QUETTA: The militant group behind a deadly train siege has ramped up violence in Pakistan's southwest Balochistan province in the past year.
The Baloch Liberation Army is the most active group fighting against the state for independence in the mineral-rich province.
Here's what we know about the group that captured a train with more than 450 passengers.
Decades-long insurgency
Pakistani forces have for almost two decades fought an ethnic Baloch separatist insurgency, which has killed hundreds of people.
The Baloch Liberation Army has emerged as the biggest threat targeting foreign interests, security forces and Pakistani labourers from other regions, particularly the province of Punjab, the richest in the country.
Balochistan is rich in hydrocarbons and minerals, but 70 percent of the 15 million inhabitants live below the poverty line.
“The valuable natural resources in Balochistan belong to the Baloch nation,“ the BLA said in a recent statement.
“Pakistani military generals and their Punjabi elite are looting these resources for their own luxury.”
Last year was the deadliest in a decade in Pakistan, following a trend of rising militancy since the Taliban took control in Afghanistan in 2021.
In Balochistan, attacks surged by 90 percent compared to 2023, according to the Islamabad-based Center for Research and Security Studies.
Accusations of rights abuses
Baloch separatists and rights groups say the military's heavy-handed counter-terrorism response to the insurgency has included widespread enforced disappearances and extrajudicial killings.
The Human Rights Commission of Pakistan has said there was “impunity for the perpetrators and indifference on the part of the government”.
Baloch rights activists regularly hold protests in the province accusing the authorities of abuses, mostly led by women grieving missing men.
The BLA “has been able to exploit legitimate local grievances”, Abdul Basit, a researcher at the S. Rajaratnam School of International Studies in Singapore, told AFP.
He said local voices were sidelined after Baloch nationalists were removed from parliament and politicians without local popularity installed.
Without another platform, “people turn to those who allow them to express themselves, through violence”, Basit said.
Today, the BLA is estimated to have around 5,000 members, he said.
Energy projects at risk
There has been a “shift in the composition and pattern” of the insurgency, according to researcher Farzana Shaikh with Chatham House’s Asia-Pacific Programme.
“The most significant change is the involvement of a growing number of educated middle-class professionals who are transforming the insurgency from a movement dominated by traditional tribal chiefs to one with greater popular appeal,“ she said in a report published last year.
They have also used women suicide bombers who were law students and medicine graduates, according to the BLA.
The train siege, which follows an attack in August when a highway was seized and travellers shot dead, was “meticulously organized and carried out in a very strategic manner”, Basit said.
It “raises great concern about the capabilities of Pakistani intelligence”, he added.
The government is particularly sensitive to foreign investment in the country and has repeatedly vowed to protect Chinese citizens and infrastructure projects, many of which run through the province.
China has poured billions of dollars into Pakistan, including the deep-water port of Gwadar, the flagship project of the China-Pakistan Economic Corridor (CPEC).
Rising violence blamed on Afghanistan
Islamabad has repeatedly accused Kabul of failing to root out militants sheltering on its side of the border.
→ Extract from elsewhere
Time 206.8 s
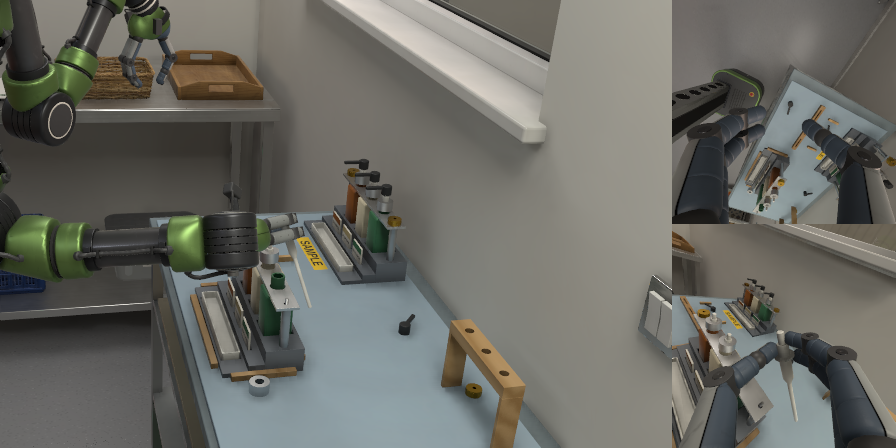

Kabul denies the charges.
In a joint statement to the United Nations in October, Russia, Iran, Pakistan and China said the BLA was among several militant groups “based in Afghanistan” that “pose a serious threat to regional and global security”.
On Tuesday evening, Pakistani representative to the UN, Munir Akram, accused the BLA of collaborating with the Pakistani Taliban, which is mostly active in the northwestern border regions with Afghanistan.
However, for researcher Basit, while the militants may shelter in Iran and Afghanistan, “the real fault lines are in Balochistan”.